Although this software is usually focused on visual editing rather than semantics (text), text is obviously part of it. Still, in such software the “edit mode” used to be granted to a specific user on a per-page basis; for the cross-page formatting, one would need special permissions, including allowing content to spill over to next pages and push their content down. Or the edit permissions could be given within an editorial piece spanning several pages, but the individual editors, who only could edit the pice one at a time, do not control the layout of the piece across pages (this a normal process in magazine editing.) For such an industrial multi-user collaborative process to work, there must be a robust system of governance in place.
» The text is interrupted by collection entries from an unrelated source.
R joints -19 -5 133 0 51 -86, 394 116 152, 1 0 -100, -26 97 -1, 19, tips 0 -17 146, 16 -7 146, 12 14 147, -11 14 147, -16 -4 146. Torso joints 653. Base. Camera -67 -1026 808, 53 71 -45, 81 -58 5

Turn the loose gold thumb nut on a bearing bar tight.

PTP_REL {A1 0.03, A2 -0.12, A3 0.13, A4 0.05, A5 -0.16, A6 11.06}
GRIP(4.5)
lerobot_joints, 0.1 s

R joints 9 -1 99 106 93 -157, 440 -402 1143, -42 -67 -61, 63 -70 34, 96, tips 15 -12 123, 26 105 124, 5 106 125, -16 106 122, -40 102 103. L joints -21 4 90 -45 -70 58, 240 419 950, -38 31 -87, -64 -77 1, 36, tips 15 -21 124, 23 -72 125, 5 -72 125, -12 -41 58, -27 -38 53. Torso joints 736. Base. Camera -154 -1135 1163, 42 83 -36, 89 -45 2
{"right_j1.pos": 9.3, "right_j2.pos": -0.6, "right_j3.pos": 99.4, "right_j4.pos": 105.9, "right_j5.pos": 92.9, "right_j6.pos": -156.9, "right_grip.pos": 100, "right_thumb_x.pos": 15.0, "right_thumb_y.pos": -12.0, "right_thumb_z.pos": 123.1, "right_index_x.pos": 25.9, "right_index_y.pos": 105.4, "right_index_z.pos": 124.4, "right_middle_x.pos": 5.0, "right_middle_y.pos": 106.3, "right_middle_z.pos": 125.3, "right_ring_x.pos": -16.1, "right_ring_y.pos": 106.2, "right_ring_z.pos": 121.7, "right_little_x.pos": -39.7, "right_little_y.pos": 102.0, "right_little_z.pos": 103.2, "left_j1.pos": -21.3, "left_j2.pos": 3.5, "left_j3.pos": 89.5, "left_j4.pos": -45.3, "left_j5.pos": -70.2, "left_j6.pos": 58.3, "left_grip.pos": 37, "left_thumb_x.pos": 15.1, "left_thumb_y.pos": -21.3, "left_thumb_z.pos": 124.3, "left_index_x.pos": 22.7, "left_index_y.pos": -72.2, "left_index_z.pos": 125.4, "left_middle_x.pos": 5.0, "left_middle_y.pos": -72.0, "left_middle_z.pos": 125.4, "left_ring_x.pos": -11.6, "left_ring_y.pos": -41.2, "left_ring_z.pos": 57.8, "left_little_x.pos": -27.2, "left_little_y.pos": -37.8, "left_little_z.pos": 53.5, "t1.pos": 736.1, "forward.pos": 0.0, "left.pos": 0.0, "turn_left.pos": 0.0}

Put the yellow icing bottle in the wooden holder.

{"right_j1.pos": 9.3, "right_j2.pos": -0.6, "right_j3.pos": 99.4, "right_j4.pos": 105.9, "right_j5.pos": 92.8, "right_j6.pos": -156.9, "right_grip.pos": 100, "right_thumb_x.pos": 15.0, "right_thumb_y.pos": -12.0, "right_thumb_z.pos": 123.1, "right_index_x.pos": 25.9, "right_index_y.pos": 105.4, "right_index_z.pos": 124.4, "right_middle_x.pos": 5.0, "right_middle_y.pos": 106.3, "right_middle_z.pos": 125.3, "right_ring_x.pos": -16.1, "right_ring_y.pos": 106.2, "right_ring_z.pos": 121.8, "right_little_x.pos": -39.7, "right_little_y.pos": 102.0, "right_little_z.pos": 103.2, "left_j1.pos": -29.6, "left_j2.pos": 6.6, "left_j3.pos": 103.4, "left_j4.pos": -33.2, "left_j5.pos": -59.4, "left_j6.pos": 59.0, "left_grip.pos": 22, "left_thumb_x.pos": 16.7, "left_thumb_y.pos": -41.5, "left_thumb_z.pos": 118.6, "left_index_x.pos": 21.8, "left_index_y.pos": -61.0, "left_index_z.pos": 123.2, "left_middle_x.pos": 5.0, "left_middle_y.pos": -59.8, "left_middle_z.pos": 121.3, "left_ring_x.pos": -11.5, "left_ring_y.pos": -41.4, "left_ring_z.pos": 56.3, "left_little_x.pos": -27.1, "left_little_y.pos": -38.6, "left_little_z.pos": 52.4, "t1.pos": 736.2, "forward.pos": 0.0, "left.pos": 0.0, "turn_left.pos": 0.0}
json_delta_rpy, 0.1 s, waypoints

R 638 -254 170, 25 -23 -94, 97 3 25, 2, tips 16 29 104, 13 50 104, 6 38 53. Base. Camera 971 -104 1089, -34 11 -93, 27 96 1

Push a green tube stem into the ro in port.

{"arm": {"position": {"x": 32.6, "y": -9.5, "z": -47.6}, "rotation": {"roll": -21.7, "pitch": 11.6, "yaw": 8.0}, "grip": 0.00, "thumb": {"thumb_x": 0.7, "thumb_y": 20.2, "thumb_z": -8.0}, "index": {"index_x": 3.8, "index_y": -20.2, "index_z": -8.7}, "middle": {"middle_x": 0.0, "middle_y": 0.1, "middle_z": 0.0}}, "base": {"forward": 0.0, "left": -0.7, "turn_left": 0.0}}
If you know anything about enterprise database management systems work, you would understand, that only one person (or process) can edit/update a record at one time. Any number of users can simultaneously edit their own copies of the same record, but under normal circumstances, whoever saves their version last, wins, due to something called “serialization” (so, obviously, saving has to be coordinated: if the record has been changed by someone after you made your copy for editing, you cannot overwrite a newly saved version before merging the record content into your copy and making sure that your edits are done upon the latest the version of the record. Regardless of the fact that no data is overwritten these days, just new copies of the changed data are saved, still it’s necessary to know which saved copy is the “latest” or “current” version of truth. So all sorts of data governance schemes defined how the editing of the “same” piece of data is done.

Word do documents are XML documents, which are basically a nested hierarchy of objects, as far as their content, as as far as their layout, that is dynamically defined on the screen, this type of document editing/production is called WYSIWYG, or “what you see is what you get”. It’s dynamic, but not predictable (you can’t refer in the beginning of the text to a specific page and guarantee that what you are referring to will be in that page, as the document continues to progress. At his is opposed to a publishing (a paper of magazine layout, where the article breaks on one page, where it states that it is continued on specific other page, and that is guaranteed. In Word do document for online publication, one can use dynamic pointers to the later placed in the document, regardless where they would end up in the document. The footnotes are also managed dynamically.

The point is though, that in the WYSIWYG editing environment, what one person sees of one document may not necessarily be the same what another person editing the same document would see, and if anybody were to print the document at any point in time, or save a personal copy, what they would get is also unpredictable, if a bunch of people are editing the same document, especially if they are editing potentially the very same text as another person or people happen to be editing. (The effect would be something like when you give control of your screen, keyboard, and mouse to another person, and then try to do something yourself — two or more people cannot edit the same piece of data, be it a word, a sentence, a paragraph — whatever the atomic unit of data is chosen by a given multiuser software, and the updates that everybody does cannot be replicated and seen on everyone-else’s screen in an absolutely real time, especially if one is changing what another one has just changed. There has to be some coordination. There are no miracles, even in quantum physics, one thing cannot be *and* be observed at two different places at the same time (if this works for an analogy).